The impulse to document supposedly vanishing Indians animated much of Burbank’s life and work. He aimed to paint Indians before they disappeared, and to do so by rendering their likenesses in realistic detail. Burbank was more ethnographic in orientation than his contemporary Henry Farny (1847–1916), whose portraits retain a sense of romanticism in their palette of cooler tones and open landscapes. Burbank was familiar with German realism, having studied in Munich before taking his first trip to Indian Territory. His uncle, Ayer, was a major supporter of ethnographic study, a patron of Catlin’s work, and helped finance the 1893 World Columbian Exposition in Chicago. And yet Burbank’s interest in realism was expressed not in the most “realistic” medium, photography, but in painting. Though the photograph was thought of as capturing life in a moment, life as it was, the medium still lacked the vibrancy of color — the clothing, face and body paint, skin and eye tone — all of which were highlighted in Burbank’s work. He would work in a realist vein, but with an interest in unexplored and untapped markets for sale as well.
Burbank’s “Geronimo” is a haunting portrait. Facing the viewer, Geronimo’s arms hug his body, wrapping around his chest as if to hold himself together — to keep from coming undone.
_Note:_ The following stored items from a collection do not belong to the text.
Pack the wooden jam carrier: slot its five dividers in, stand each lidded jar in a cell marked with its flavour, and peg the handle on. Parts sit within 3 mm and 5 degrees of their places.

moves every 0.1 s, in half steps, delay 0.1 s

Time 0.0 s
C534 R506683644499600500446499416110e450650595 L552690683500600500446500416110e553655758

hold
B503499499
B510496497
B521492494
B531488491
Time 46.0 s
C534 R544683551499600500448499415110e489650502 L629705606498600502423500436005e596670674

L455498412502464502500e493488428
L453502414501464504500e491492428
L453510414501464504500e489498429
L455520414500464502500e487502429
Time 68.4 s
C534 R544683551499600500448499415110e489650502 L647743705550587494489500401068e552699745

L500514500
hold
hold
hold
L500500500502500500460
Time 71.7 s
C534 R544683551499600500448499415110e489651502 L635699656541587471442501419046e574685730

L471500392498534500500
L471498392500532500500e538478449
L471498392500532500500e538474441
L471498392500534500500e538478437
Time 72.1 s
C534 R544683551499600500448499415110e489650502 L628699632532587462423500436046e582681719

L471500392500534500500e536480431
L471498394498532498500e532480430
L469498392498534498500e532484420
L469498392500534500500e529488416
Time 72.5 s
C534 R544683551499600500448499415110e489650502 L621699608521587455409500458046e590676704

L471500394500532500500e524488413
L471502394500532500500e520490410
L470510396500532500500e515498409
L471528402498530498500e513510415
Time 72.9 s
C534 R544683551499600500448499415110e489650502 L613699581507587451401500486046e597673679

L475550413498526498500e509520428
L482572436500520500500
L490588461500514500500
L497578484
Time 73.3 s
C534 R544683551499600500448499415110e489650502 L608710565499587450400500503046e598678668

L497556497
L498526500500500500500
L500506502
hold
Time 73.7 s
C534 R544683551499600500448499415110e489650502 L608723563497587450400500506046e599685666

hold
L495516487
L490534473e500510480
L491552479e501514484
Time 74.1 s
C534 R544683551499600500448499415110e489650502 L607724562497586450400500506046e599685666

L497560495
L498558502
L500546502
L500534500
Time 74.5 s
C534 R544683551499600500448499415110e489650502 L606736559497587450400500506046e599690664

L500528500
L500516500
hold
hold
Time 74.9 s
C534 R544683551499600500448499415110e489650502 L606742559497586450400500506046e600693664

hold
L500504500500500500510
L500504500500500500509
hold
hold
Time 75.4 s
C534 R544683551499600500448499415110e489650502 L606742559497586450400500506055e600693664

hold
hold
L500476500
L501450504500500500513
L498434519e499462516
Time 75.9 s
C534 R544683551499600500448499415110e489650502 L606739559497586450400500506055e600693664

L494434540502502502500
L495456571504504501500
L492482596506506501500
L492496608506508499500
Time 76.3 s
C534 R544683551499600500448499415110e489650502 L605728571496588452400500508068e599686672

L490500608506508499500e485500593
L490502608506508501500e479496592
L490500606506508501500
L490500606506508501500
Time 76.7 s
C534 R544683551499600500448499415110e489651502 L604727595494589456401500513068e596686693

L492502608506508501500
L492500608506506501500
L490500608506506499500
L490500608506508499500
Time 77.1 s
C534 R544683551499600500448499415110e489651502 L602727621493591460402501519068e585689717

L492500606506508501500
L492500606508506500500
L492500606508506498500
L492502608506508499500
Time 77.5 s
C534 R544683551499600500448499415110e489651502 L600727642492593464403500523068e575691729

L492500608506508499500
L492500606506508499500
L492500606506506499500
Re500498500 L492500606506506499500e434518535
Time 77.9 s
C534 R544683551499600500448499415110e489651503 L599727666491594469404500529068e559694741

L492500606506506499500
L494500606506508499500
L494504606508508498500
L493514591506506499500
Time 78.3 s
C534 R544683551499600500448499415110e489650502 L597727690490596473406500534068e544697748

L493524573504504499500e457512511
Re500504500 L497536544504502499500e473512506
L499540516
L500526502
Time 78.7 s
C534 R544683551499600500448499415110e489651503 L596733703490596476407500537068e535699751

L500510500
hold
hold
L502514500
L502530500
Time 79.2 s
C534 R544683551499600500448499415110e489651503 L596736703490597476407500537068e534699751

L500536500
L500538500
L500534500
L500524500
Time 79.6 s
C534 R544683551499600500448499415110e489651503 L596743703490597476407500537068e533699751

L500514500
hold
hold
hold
Perhaps if we could see his hands, we might understand a bit more about the gesture underneath the blanket. There is a gesture there, one that speaks to the relationship between the sitter and the artist, one that literally holds but also symbolically retains what is hidden from view. Geronimo does not give us everything. But what is he holding back, what realness lies beneath? The portrait takes his body as real, but his Indianness is a projection. His red blanket and his racialized identity fuse in a singular, brilliant simulacrum that is more than the sum of its parts.
This portrait of Geronimo reminds me that the realism Burbank wanted to portray was an illusion. This realness must be “hunted,” in Burbank’s infelicitous recognition of the desire to capture a likeness that was only ever real from the vantage point of a White man with a gun, canvas, or camera. As Gerald Vizenor puts it in Fugitive Poses (1998), “the indian is the simulation of ethnographic portraiture.” Vizenor’s argument, which I unpack further in Speculative Relations, is that the indian is not real, but a pose, an effect of the colonial imaginary. The search for Indian realness — what Burbank calls the “real” Americans — is a quintessentially colonial enterprise. This search depends on colonial mythologies that envelop actual, real, Indigenous presence in an ongoing negation of the fact that Indigenous representation is only possible through a process of colonial invention. The invention of the Indian depends on the absence of the real Indigenous person. This absence is achieved through the capture of a body that becomes Indian when wrapped in red skin, or perhaps a red blanket.